続いて、ドロップダウンの初期値を設定します。
勤務シフトデータを格納する"勤務シフト_メイン"から、とある日のとある勤務者の勤務パターンを探して初期値としますので、初期値 Default を以下のように設定します。
"とある日"はカレンダー上部にある8桁の日付数値が格納されたラベル LabelDayValue.Text から、"とある勤務者"は直属のギャラリーが勤務者情報を保持しているので ThisItem.uWorkUser から参照できます。
First(Filter(勤務シフト_メイン, mWorkDateValue=Value(LabelDayValue.Text), mWorkUser.DisplayName=ThisItem.uWorkUser.DisplayName)).mWorkPattern
うまくいけば、その1の手順で格納した値が初期値として表示されると思います。
最後に、ドロップダウンを変更した場合にリストに書き込む処理を加えます。ここはちょっと複雑です。
ここでは、以下の場合は「とある日のとある勤務者のレコード」が存在するため既存レコードを上書きし、それ以外(=新規)の場合は新規レコードを追加する処理を行う必要があります。
- 勤務者から希望勤務が申請されている場合
- 既に1回勤務パターンを設定している場合
よって、「とある日のとある勤務者のレコード」があるかどうかを判定し、それによって処理を分岐させます。
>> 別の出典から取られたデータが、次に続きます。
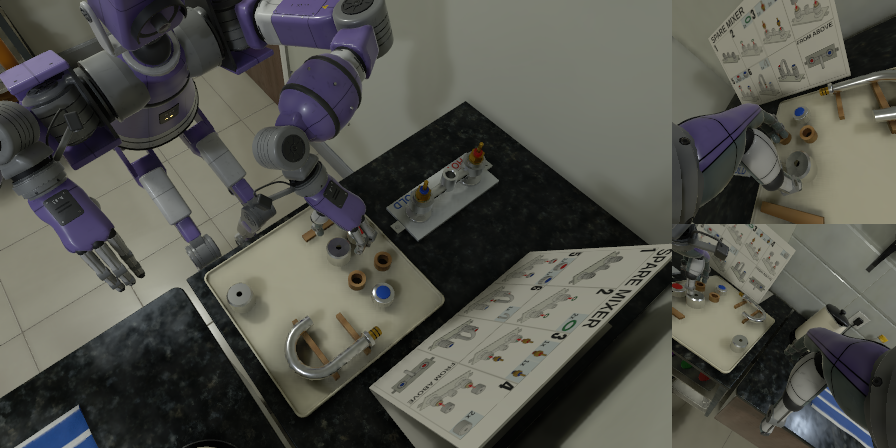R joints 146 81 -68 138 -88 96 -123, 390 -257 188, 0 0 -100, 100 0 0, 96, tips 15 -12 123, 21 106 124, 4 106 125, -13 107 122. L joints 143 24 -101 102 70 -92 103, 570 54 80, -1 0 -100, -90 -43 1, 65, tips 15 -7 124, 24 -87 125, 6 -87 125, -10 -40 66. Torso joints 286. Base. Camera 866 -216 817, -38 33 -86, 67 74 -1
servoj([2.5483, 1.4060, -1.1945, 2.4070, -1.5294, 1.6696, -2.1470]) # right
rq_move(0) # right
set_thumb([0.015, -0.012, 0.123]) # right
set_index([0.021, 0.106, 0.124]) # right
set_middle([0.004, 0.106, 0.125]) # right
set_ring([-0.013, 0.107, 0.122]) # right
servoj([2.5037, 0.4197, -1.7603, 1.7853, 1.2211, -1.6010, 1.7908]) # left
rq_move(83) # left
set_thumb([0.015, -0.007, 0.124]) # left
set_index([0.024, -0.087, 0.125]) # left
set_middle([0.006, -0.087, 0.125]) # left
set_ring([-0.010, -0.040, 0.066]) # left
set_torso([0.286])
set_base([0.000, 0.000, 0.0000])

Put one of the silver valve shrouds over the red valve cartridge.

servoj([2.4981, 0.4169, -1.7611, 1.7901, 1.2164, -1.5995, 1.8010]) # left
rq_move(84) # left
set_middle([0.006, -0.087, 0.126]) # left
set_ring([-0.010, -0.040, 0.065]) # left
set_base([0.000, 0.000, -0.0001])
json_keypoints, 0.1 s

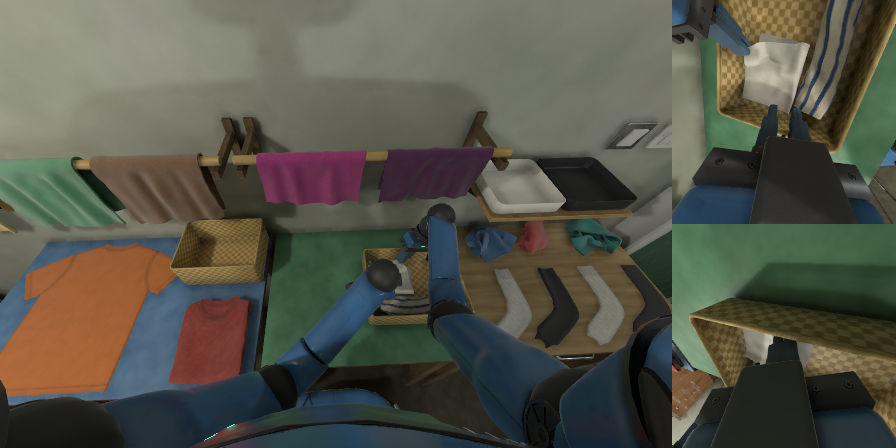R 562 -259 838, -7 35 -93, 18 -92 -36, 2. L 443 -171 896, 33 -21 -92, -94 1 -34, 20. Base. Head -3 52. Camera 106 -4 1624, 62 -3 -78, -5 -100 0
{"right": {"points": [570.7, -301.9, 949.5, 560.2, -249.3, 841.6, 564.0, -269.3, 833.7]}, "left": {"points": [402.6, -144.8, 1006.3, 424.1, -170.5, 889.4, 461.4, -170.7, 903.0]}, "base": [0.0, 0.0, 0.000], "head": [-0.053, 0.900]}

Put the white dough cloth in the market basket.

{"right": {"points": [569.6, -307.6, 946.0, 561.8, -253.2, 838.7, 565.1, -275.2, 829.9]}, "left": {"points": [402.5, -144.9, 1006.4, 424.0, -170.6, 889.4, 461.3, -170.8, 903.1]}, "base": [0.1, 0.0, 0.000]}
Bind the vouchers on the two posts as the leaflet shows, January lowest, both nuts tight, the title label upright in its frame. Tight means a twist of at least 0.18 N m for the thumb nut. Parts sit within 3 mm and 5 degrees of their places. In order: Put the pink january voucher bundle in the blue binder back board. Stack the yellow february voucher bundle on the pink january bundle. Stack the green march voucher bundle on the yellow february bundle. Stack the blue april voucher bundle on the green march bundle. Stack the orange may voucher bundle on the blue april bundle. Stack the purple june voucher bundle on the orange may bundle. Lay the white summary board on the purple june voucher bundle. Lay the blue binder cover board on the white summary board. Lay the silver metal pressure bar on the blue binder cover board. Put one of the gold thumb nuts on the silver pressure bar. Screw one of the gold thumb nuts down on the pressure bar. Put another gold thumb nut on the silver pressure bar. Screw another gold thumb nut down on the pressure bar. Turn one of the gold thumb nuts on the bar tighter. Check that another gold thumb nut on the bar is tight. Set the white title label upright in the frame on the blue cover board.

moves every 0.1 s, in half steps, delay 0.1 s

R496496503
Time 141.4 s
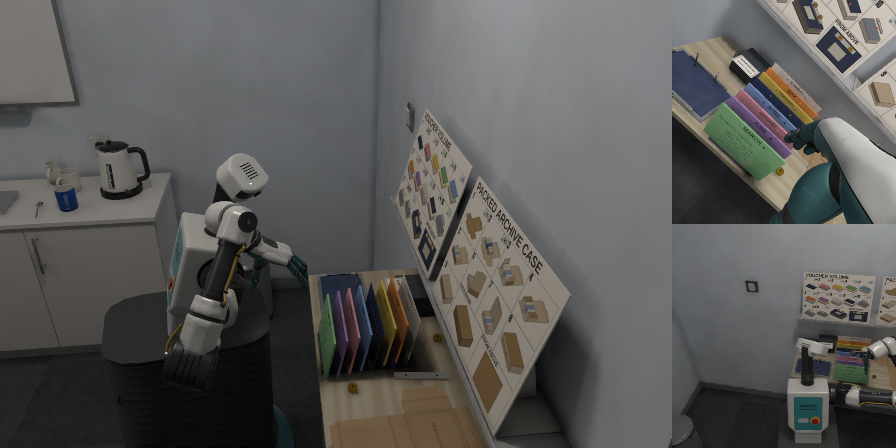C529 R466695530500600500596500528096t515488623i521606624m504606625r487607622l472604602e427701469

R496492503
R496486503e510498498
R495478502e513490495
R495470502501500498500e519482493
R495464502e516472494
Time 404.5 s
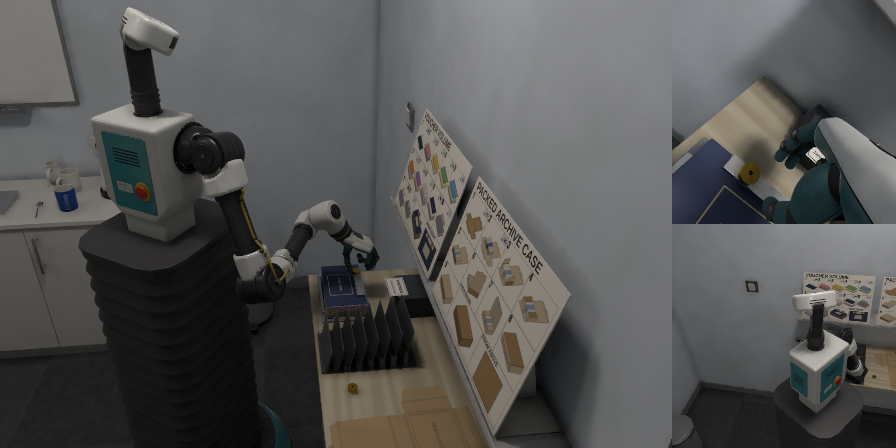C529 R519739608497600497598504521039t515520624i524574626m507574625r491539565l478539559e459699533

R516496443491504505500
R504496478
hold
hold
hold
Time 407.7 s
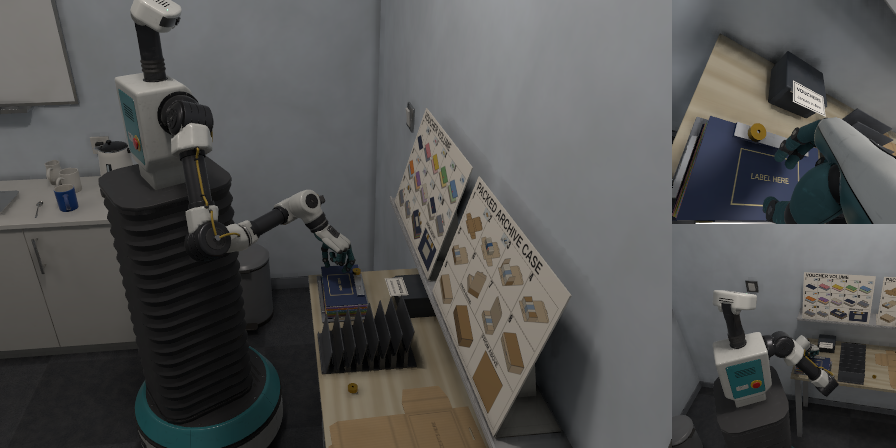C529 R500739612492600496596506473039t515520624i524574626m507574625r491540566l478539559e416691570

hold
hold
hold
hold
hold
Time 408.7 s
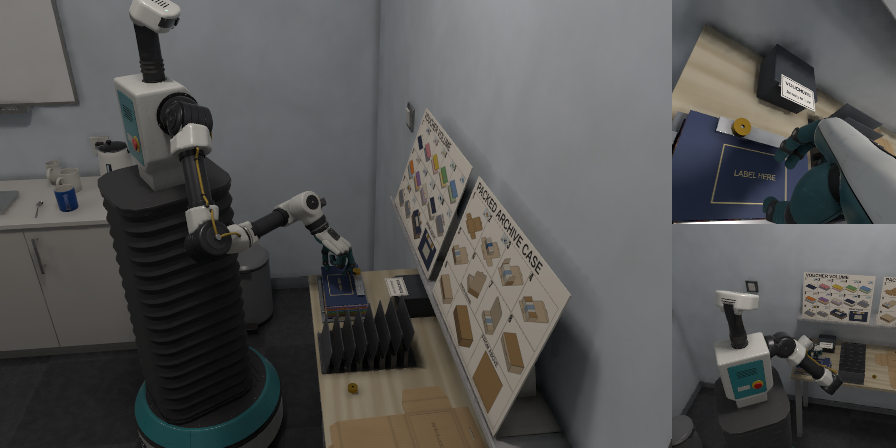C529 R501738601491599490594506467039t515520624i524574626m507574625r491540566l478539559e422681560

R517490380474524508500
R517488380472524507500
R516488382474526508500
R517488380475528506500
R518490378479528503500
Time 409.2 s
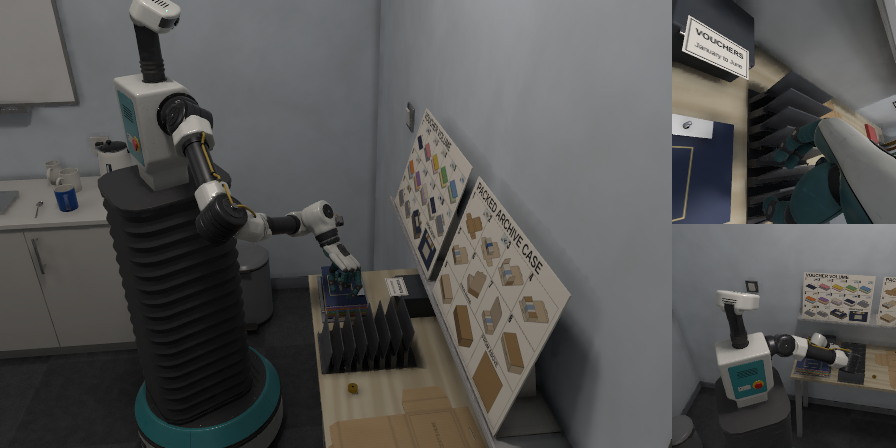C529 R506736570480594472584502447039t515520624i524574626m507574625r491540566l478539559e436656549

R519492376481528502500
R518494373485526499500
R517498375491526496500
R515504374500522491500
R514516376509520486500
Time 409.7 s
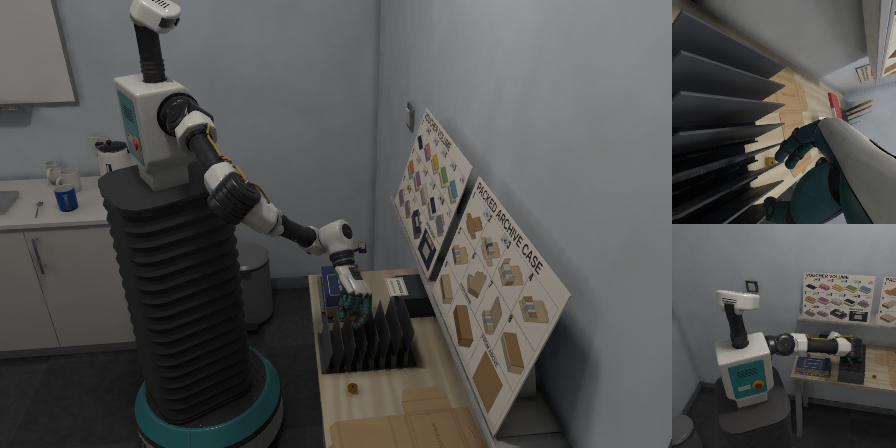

If(IsEmpty(Filter(勤務シフト_メイン, mWorkDateValue=Value(LabelDayValue.Text), mWorkUser.DisplayName=ThisItem.uWorkUser.DisplayName)),
Patch(勤務シフト_メイン, Defaults(勤務シフト_メイン), {mWorkDate: DateAdd(FirstDayOfMonth, Value(LabelDay.Text)-1,Days), mWorkDateValue: Value(LabelDayValue.Text), mWorkUser:ThisItem.uWorkUser, mWorkPattern: DropdownWorkPattern.Selected.pWorkPattern}),
UpdateIf(勤務シフト_メイン, And(mWorkDateValue=Value(LabelDayValue.Text),mWorkUser.DisplayName=ThisItem.uWorkUser.DisplayName), {mWorkPattern: DropdownWorkPattern.Selected.pWorkPattern})
)
これで、勤務パターンを設定する作業は完了です。
おわりに
ここまでで、"最低限"勤務パターンを勤務者毎に設定できるようになりました。
こんな感じで動きます。
ただ、このままでは、素早く連続してドロップダウンを変更していくと、書き込みが追い付かずエラーとなります。
その3では、この書き込みの問題を解消する方法や、希望勤務の表示などの機能を実装します。